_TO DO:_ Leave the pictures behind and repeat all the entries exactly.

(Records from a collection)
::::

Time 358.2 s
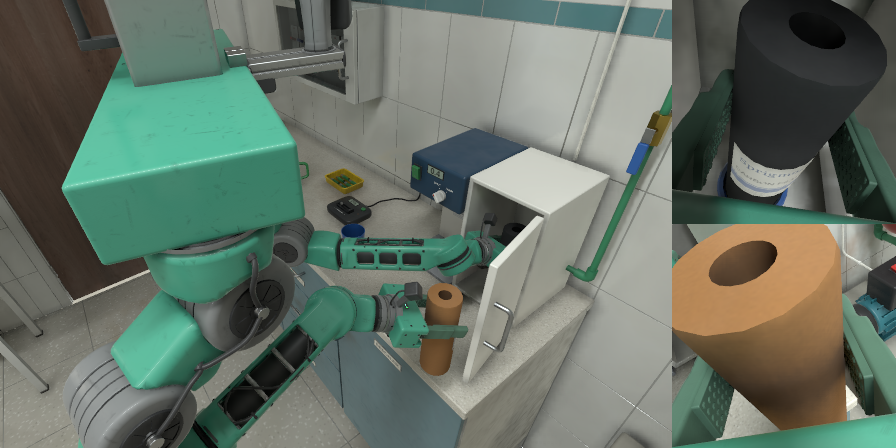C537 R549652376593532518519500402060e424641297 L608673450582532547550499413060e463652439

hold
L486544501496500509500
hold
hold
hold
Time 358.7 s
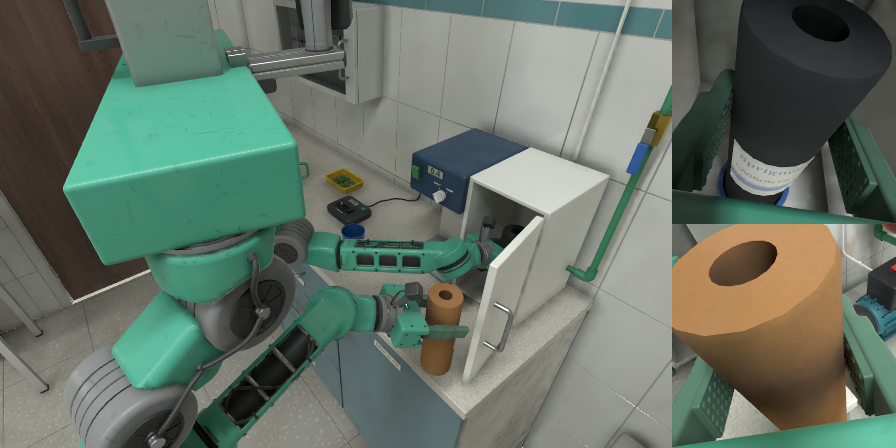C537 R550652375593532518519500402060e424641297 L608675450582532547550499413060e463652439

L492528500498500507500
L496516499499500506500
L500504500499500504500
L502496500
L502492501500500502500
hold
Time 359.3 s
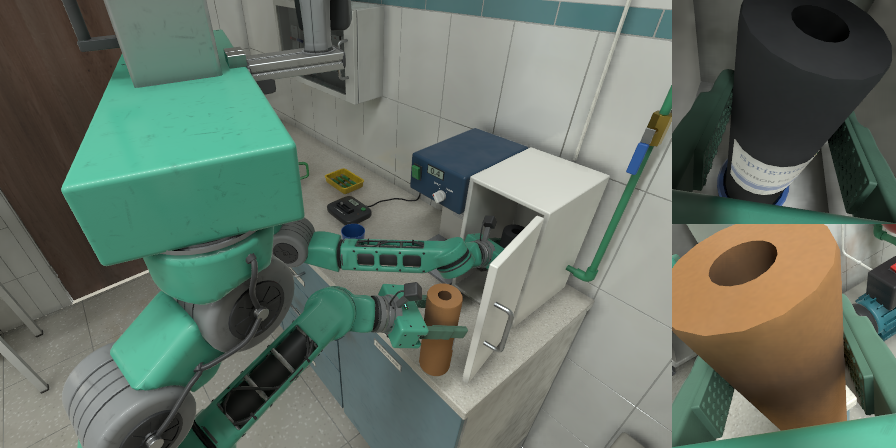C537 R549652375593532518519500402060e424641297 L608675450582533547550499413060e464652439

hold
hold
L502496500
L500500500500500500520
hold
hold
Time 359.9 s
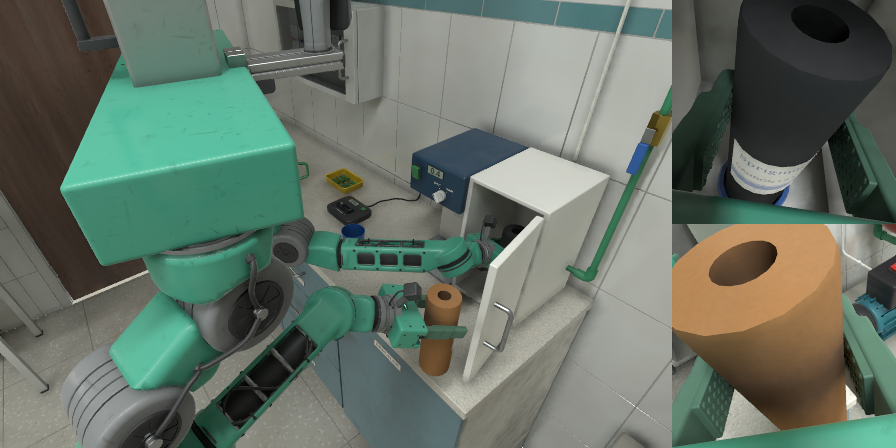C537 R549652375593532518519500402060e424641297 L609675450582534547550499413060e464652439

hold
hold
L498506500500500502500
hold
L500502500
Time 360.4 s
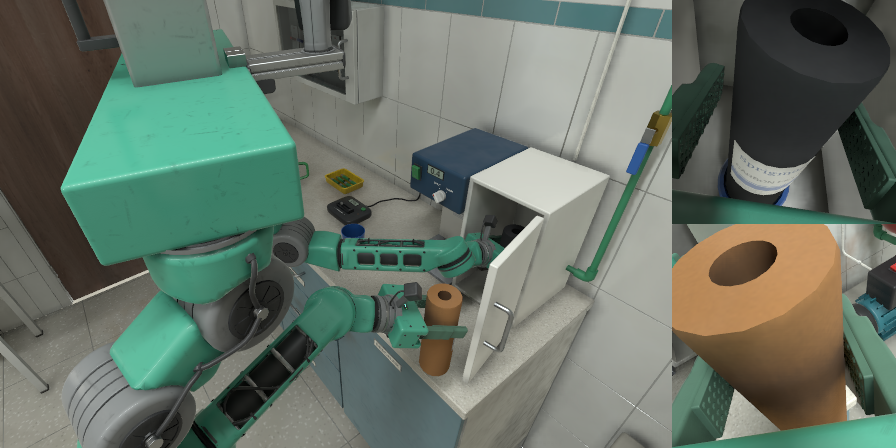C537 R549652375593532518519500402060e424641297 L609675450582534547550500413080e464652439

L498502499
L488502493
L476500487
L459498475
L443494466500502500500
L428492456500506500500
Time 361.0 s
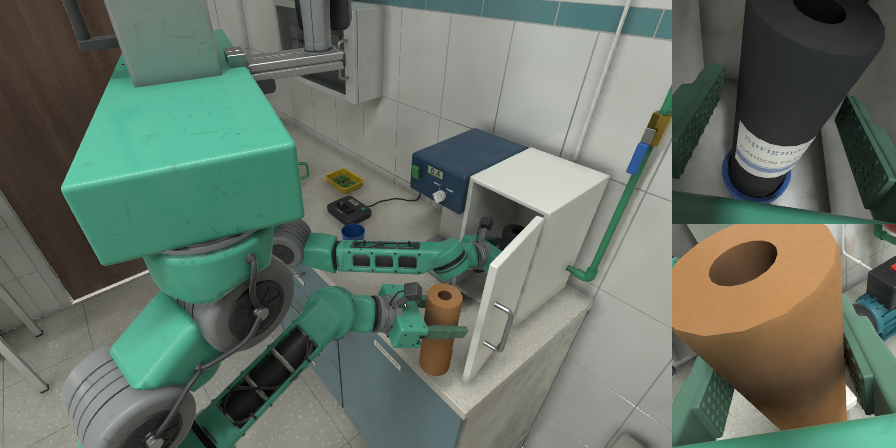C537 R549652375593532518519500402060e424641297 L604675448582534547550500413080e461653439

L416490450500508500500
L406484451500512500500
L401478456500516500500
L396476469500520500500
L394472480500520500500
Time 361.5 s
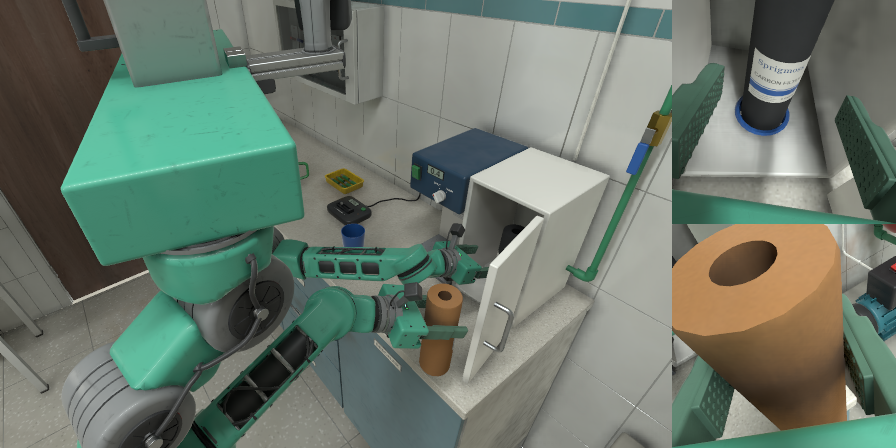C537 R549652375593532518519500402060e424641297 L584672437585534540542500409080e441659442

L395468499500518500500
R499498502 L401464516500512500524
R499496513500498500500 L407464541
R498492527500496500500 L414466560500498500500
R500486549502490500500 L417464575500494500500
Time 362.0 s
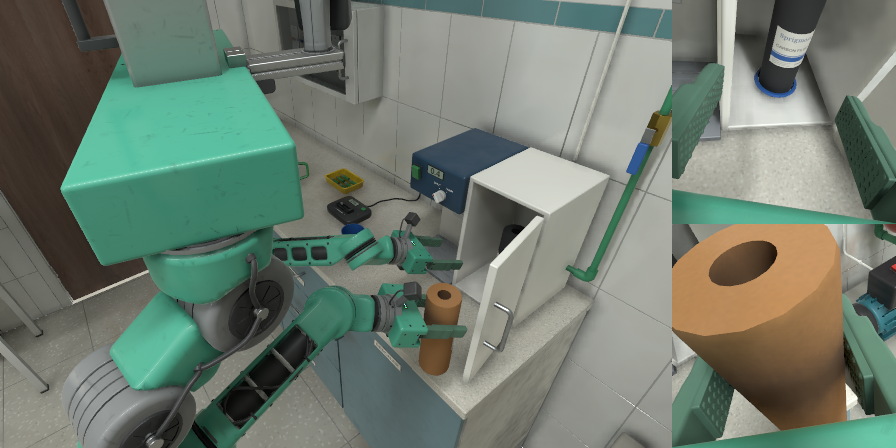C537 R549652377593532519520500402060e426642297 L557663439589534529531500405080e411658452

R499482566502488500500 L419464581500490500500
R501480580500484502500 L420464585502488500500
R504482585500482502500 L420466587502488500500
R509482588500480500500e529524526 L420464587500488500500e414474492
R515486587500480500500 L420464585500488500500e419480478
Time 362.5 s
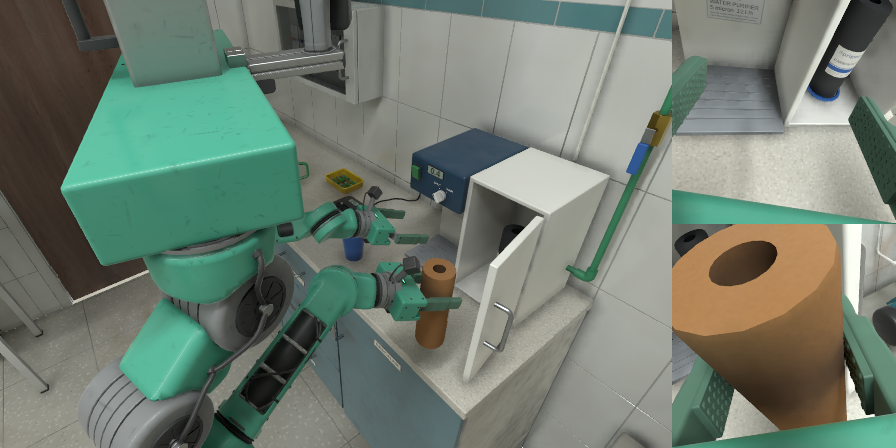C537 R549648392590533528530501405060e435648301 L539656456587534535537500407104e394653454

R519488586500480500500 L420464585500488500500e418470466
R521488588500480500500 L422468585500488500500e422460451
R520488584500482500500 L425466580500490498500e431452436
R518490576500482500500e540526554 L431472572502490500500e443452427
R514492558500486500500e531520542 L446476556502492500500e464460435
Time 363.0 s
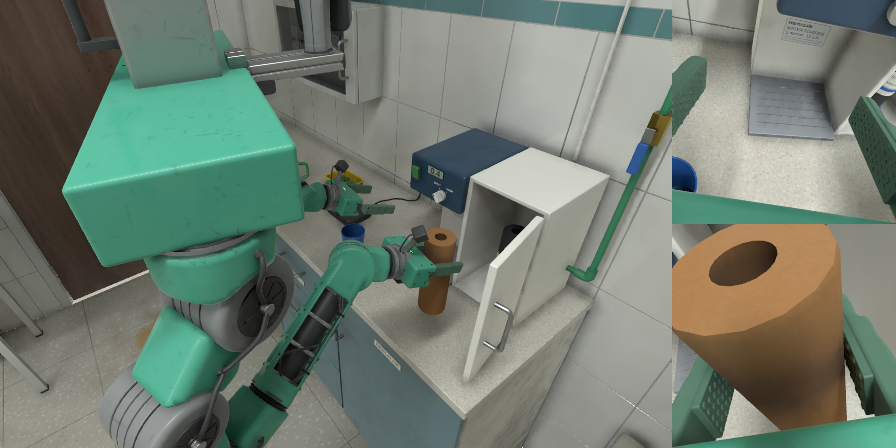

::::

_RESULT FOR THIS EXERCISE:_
Time 358.2 s
C537 R549652376593532518519500402060e424641297 L608673450582532547550499413060e463652439

hold
L486544501496500509500
hold
hold
hold
Time 358.7 s
C537 R550652375593532518519500402060e424641297 L608675450582532547550499413060e463652439

L492528500498500507500
L496516499499500506500
L500504500499500504500
L502496500
L502492501500500502500
hold
Time 359.3 s
C537 R549652375593532518519500402060e424641297 L608675450582533547550499413060e464652439

hold
hold
L502496500
L500500500500500500520
hold
hold
Time 359.9 s
C537 R549652375593532518519500402060e424641297 L609675450582534547550499413060e464652439

hold
hold
L498506500500500502500
hold
L500502500
Time 360.4 s
C537 R549652375593532518519500402060e424641297 L609675450582534547550500413080e464652439

L498502499
L488502493
L476500487
L459498475
L443494466500502500500
L428492456500506500500
Time 361.0 s
C537 R549652375593532518519500402060e424641297 L604675448582534547550500413080e461653439

L416490450500508500500
L406484451500512500500
L401478456500516500500
L396476469500520500500
L394472480500520500500
Time 361.5 s
C537 R549652375593532518519500402060e424641297 L584672437585534540542500409080e441659442

L395468499500518500500
R499498502 L401464516500512500524
R499496513500498500500 L407464541
R498492527500496500500 L414466560500498500500
R500486549502490500500 L417464575500494500500
Time 362.0 s
C537 R549652377593532519520500402060e426642297 L557663439589534529531500405080e411658452

R499482566502488500500 L419464581500490500500
R501480580500484502500 L420464585502488500500
R504482585500482502500 L420466587502488500500
R509482588500480500500e529524526 L420464587500488500500e414474492
R515486587500480500500 L420464585500488500500e419480478
Time 362.5 s
C537 R549648392590533528530501405060e435648301 L539656456587534535537500407104e394653454

R519488586500480500500 L420464585500488500500e418470466
R521488588500480500500 L422468585500488500500e422460451
R520488584500482500500 L425466580500490498500e431452436
R518490576500482500500e540526554 L431472572502490500500e443452427
R514492558500486500500e531520542 L446476556502492500500e464460435
Time 363.0 s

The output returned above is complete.